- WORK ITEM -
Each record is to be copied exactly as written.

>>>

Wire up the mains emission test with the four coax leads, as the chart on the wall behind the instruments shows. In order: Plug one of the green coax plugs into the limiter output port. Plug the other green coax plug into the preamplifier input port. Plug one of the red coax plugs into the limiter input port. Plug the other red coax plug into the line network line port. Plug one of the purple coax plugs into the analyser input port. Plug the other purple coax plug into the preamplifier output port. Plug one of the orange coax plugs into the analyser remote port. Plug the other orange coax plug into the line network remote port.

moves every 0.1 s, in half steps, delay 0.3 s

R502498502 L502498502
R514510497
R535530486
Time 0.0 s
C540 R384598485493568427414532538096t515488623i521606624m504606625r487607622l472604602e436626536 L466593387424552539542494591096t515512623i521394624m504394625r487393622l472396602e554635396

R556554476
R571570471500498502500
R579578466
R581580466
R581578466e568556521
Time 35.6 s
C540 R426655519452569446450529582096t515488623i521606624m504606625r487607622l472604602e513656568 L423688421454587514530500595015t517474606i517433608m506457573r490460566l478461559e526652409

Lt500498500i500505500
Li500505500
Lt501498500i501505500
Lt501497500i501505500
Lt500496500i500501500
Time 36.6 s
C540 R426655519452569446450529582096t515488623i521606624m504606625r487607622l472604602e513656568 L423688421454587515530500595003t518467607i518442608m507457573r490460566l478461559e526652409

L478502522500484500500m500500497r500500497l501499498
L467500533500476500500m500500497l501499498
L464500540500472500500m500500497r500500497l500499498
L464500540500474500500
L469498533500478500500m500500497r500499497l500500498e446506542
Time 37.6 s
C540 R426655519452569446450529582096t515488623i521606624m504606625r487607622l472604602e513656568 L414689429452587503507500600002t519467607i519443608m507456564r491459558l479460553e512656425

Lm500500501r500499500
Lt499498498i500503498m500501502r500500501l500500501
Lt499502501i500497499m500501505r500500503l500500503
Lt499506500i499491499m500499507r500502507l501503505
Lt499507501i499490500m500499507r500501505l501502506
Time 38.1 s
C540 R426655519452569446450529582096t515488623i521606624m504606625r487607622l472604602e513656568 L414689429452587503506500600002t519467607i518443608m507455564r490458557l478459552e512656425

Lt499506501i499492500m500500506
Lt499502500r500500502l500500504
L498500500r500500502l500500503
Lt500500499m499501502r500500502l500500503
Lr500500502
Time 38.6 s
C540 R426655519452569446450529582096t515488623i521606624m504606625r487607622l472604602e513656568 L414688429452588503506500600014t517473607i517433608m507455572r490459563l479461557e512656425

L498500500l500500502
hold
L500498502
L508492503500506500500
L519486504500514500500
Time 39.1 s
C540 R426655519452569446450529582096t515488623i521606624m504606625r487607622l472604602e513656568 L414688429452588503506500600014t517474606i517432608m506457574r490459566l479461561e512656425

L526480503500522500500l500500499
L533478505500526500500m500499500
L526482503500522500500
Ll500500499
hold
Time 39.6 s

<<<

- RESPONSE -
Wire up the mains emission test with the four coax leads, as the chart on the wall behind the instruments shows. In order: Plug one of the green coax plugs into the limiter output port. Plug the other green coax plug into the preamplifier input port. Plug one of the red coax plugs into the limiter input port. Plug the other red coax plug into the line network line port. Plug one of the purple coax plugs into the analyser input port. Plug the other purple coax plug into the preamplifier output port. Plug one of the orange coax plugs into the analyser remote port. Plug the other orange coax plug into the line network remote port.

moves every 0.1 s, in half steps, delay 0.3 s

R502498502 L502498502
R514510497
R535530486
Time 0.0 s
C540 R384598485493568427414532538096t515488623i521606624m504606625r487607622l472604602e436626536 L466593387424552539542494591096t515512623i521394624m504394625r487393622l472396602e554635396

R556554476
R571570471500498502500
R579578466
R581580466
R581578466e568556521
Time 35.6 s
C540 R426655519452569446450529582096t515488623i521606624m504606625r487607622l472604602e513656568 L423688421454587514530500595015t517474606i517433608m506457573r490460566l478461559e526652409

Lt500498500i500505500
Li500505500
Lt501498500i501505500
Lt501497500i501505500
Lt500496500i500501500
Time 36.6 s
C540 R426655519452569446450529582096t515488623i521606624m504606625r487607622l472604602e513656568 L423688421454587515530500595003t518467607i518442608m507457573r490460566l478461559e526652409

L478502522500484500500m500500497r500500497l501499498
L467500533500476500500m500500497l501499498
L464500540500472500500m500500497r500500497l500499498
L464500540500474500500
L469498533500478500500m500500497r500499497l500500498e446506542
Time 37.6 s
C540 R426655519452569446450529582096t515488623i521606624m504606625r487607622l472604602e513656568 L414689429452587503507500600002t519467607i519443608m507456564r491459558l479460553e512656425

Lm500500501r500499500
Lt499498498i500503498m500501502r500500501l500500501
Lt499502501i500497499m500501505r500500503l500500503
Lt499506500i499491499m500499507r500502507l501503505
Lt499507501i499490500m500499507r500501505l501502506
Time 38.1 s
C540 R426655519452569446450529582096t515488623i521606624m504606625r487607622l472604602e513656568 L414689429452587503506500600002t519467607i518443608m507455564r490458557l478459552e512656425

Lt499506501i499492500m500500506
Lt499502500r500500502l500500504
L498500500r500500502l500500503
Lt500500499m499501502r500500502l500500503
Lr500500502
Time 38.6 s
C540 R426655519452569446450529582096t515488623i521606624m504606625r487607622l472604602e513656568 L414688429452588503506500600014t517473607i517433608m507455572r490459563l479461557e512656425

L498500500l500500502
hold
L500498502
L508492503500506500500
L519486504500514500500
Time 39.1 s
C540 R426655519452569446450529582096t515488623i521606624m504606625r487607622l472604602e513656568 L414688429452588503506500600014t517474606i517432608m506457574r490459566l479461561e512656425

L526480503500522500500l500500499
L533478505500526500500m500499500
L526482503500522500500
Ll500500499
hold
Time 39.6 s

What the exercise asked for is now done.